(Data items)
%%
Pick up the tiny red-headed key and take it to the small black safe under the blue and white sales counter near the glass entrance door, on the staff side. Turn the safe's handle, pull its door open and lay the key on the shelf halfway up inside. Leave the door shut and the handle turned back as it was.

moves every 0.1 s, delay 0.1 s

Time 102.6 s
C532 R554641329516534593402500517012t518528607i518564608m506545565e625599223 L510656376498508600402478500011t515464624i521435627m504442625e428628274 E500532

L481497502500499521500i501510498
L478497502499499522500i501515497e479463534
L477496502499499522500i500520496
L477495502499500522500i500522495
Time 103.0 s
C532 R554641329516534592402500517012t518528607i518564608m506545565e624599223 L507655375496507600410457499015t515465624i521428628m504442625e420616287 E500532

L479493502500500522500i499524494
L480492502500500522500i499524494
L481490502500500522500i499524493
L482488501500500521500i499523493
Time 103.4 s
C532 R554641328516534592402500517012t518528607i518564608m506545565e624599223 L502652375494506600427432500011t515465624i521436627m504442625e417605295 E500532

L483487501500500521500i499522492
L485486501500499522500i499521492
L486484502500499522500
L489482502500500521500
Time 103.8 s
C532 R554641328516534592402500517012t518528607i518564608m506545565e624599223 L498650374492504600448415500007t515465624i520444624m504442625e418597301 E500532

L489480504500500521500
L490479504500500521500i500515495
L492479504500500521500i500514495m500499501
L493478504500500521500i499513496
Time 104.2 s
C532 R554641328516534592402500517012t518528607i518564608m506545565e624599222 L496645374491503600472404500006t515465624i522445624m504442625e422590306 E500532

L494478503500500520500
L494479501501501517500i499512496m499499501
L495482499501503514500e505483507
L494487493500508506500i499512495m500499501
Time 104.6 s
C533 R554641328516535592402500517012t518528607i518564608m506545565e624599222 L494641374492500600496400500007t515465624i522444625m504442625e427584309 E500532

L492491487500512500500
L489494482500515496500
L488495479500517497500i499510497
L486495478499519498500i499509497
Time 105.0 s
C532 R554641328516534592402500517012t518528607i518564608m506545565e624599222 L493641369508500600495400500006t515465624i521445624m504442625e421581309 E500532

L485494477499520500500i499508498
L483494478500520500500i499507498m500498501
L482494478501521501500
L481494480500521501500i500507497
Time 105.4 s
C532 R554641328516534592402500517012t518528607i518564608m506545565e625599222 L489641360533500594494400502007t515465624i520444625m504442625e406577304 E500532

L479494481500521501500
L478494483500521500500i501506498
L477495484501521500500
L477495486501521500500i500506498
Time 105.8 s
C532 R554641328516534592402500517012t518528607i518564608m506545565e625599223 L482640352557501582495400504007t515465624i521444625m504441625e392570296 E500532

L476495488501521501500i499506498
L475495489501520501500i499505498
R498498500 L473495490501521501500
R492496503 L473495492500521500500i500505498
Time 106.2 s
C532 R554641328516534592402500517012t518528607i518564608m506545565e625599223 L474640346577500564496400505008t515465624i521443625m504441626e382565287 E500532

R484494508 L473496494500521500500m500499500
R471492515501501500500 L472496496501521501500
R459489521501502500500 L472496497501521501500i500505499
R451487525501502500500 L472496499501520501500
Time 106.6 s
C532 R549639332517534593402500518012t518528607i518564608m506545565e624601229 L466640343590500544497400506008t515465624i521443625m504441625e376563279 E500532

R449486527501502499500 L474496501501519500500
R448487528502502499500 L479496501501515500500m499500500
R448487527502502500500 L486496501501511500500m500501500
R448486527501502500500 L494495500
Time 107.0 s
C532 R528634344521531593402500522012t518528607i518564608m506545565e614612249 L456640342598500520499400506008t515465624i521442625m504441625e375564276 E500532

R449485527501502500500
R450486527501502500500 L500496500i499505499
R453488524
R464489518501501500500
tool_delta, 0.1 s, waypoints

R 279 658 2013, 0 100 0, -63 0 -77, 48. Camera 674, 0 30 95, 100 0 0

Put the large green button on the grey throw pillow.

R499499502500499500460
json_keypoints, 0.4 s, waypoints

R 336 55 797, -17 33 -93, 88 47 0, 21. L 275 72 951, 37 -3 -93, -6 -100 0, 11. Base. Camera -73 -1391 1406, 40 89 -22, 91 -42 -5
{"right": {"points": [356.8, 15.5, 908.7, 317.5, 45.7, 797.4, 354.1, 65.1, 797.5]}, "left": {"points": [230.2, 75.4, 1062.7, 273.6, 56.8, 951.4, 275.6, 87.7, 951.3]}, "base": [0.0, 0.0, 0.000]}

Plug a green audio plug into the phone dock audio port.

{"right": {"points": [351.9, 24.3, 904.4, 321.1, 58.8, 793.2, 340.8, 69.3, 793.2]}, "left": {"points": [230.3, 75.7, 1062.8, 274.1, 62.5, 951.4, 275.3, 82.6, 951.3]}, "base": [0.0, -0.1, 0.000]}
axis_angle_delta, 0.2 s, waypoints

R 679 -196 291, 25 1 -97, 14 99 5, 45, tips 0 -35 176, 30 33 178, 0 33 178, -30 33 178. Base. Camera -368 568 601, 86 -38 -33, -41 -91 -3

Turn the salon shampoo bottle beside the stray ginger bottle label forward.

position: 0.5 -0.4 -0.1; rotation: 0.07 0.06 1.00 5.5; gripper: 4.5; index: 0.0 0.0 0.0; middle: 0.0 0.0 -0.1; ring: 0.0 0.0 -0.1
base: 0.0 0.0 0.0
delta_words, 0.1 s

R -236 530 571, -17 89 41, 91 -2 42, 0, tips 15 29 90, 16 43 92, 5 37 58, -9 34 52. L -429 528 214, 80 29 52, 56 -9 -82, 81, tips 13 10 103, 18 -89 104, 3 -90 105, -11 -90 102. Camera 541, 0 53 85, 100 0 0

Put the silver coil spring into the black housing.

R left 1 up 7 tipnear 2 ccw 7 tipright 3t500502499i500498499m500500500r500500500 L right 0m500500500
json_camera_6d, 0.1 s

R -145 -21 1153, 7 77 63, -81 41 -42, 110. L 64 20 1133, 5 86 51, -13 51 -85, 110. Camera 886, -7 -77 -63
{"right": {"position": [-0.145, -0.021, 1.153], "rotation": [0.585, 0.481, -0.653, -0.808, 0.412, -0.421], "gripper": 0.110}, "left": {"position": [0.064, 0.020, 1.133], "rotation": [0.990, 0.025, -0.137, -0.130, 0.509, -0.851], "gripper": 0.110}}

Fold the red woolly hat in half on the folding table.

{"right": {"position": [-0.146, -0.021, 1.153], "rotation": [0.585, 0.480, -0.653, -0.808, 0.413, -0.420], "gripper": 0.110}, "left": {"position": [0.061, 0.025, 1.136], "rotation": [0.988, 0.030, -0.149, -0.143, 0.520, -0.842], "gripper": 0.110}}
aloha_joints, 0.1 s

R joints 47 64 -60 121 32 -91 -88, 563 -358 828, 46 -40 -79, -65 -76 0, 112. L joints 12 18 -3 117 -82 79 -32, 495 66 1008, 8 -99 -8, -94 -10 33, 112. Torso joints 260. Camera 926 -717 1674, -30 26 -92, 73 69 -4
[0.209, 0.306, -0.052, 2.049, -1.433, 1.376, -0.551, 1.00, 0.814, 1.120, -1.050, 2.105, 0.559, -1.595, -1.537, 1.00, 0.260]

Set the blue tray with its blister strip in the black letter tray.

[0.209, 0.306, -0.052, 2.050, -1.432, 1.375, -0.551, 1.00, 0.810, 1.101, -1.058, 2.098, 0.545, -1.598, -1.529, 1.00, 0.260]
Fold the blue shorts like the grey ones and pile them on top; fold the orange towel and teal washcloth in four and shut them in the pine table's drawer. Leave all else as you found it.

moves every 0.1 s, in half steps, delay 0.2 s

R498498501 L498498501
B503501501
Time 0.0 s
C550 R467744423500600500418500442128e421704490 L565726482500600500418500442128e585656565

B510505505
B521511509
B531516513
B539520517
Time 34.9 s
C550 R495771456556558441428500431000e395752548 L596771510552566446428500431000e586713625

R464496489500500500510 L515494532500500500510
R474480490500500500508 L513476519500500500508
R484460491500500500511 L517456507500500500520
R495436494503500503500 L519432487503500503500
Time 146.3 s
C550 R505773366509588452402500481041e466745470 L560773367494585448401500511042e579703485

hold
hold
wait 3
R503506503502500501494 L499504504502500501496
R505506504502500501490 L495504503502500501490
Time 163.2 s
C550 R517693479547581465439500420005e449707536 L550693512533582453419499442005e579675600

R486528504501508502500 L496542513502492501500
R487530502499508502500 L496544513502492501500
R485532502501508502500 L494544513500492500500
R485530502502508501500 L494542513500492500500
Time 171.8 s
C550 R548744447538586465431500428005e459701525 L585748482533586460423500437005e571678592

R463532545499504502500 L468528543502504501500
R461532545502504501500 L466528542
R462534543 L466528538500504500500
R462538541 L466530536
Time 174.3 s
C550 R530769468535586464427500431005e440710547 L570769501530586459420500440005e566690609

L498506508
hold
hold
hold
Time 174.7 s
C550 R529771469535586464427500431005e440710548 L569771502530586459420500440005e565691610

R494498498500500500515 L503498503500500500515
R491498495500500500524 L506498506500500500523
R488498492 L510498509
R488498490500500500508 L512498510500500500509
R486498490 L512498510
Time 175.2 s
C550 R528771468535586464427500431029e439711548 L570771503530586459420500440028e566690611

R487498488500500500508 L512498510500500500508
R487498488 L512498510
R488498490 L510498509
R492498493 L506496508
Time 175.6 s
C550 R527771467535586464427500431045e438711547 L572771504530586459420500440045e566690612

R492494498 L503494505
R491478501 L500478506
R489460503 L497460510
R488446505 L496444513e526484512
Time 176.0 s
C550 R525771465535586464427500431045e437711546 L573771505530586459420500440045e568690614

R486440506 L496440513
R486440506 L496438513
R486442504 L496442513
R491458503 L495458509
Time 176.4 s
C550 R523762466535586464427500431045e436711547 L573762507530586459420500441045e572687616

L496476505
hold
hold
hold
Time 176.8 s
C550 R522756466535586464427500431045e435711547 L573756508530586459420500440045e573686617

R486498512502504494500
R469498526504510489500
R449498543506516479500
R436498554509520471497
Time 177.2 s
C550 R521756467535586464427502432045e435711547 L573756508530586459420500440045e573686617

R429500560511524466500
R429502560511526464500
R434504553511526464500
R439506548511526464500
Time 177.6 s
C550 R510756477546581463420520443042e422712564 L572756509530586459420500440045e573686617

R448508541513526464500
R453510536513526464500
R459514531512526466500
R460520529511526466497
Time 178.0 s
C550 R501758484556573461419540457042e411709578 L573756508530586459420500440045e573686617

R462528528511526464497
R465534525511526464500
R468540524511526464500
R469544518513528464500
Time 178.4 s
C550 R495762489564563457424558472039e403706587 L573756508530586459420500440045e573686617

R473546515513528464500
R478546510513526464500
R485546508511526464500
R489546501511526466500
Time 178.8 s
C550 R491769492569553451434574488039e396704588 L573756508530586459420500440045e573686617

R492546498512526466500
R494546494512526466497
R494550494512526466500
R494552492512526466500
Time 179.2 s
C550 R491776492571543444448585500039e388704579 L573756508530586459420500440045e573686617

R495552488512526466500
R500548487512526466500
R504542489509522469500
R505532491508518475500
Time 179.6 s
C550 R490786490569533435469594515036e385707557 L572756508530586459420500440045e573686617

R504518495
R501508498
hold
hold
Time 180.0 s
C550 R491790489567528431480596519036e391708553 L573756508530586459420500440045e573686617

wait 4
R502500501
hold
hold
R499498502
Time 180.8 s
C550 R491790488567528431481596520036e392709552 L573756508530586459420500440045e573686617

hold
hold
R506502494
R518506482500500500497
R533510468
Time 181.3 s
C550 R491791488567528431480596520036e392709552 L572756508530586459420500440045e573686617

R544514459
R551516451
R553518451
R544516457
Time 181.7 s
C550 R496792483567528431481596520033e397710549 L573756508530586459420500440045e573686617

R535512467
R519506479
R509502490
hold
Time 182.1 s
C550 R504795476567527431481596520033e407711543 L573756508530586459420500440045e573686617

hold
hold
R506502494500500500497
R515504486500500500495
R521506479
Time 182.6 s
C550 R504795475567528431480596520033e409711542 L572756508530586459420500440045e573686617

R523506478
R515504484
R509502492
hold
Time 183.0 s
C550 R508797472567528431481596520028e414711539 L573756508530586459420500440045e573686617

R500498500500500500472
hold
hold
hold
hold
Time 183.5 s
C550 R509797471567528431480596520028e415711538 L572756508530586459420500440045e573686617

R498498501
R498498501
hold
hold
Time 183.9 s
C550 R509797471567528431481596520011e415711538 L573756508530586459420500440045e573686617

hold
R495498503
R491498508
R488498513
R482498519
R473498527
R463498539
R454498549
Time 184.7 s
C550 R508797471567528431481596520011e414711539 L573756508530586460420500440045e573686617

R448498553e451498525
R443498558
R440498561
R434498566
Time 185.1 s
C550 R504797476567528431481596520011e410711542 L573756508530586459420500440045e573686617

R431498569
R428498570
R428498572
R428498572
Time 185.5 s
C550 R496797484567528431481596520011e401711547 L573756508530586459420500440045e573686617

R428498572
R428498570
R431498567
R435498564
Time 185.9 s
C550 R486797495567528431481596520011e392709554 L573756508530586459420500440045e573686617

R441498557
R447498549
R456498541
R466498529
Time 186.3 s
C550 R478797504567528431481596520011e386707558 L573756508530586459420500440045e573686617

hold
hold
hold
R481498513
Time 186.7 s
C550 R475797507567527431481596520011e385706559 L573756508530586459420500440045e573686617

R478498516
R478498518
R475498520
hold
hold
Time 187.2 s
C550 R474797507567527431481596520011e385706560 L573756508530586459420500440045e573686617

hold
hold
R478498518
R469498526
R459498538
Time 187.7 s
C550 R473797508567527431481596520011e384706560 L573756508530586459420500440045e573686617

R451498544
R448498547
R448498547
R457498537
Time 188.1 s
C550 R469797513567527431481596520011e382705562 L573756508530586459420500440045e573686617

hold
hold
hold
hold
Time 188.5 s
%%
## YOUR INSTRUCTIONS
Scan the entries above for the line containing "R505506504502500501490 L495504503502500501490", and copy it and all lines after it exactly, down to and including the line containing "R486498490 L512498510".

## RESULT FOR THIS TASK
R505506504502500501490 L495504503502500501490
Time 163.2 s
C550 R517693479547581465439500420005e449707536 L550693512533582453419499442005e579675600

R486528504501508502500 L496542513502492501500
R487530502499508502500 L496544513502492501500
R485532502501508502500 L494544513500492500500
R485530502502508501500 L494542513500492500500
Time 171.8 s
C550 R548744447538586465431500428005e459701525 L585748482533586460423500437005e571678592

R463532545499504502500 L468528543502504501500
R461532545502504501500 L466528542
R462534543 L466528538500504500500
R462538541 L466530536
Time 174.3 s
C550 R530769468535586464427500431005e440710547 L570769501530586459420500440005e566690609

L498506508
hold
hold
hold
Time 174.7 s
C550 R529771469535586464427500431005e440710548 L569771502530586459420500440005e565691610

R494498498500500500515 L503498503500500500515
R491498495500500500524 L506498506500500500523
R488498492 L510498509
R488498490500500500508 L512498510500500500509
R486498490 L512498510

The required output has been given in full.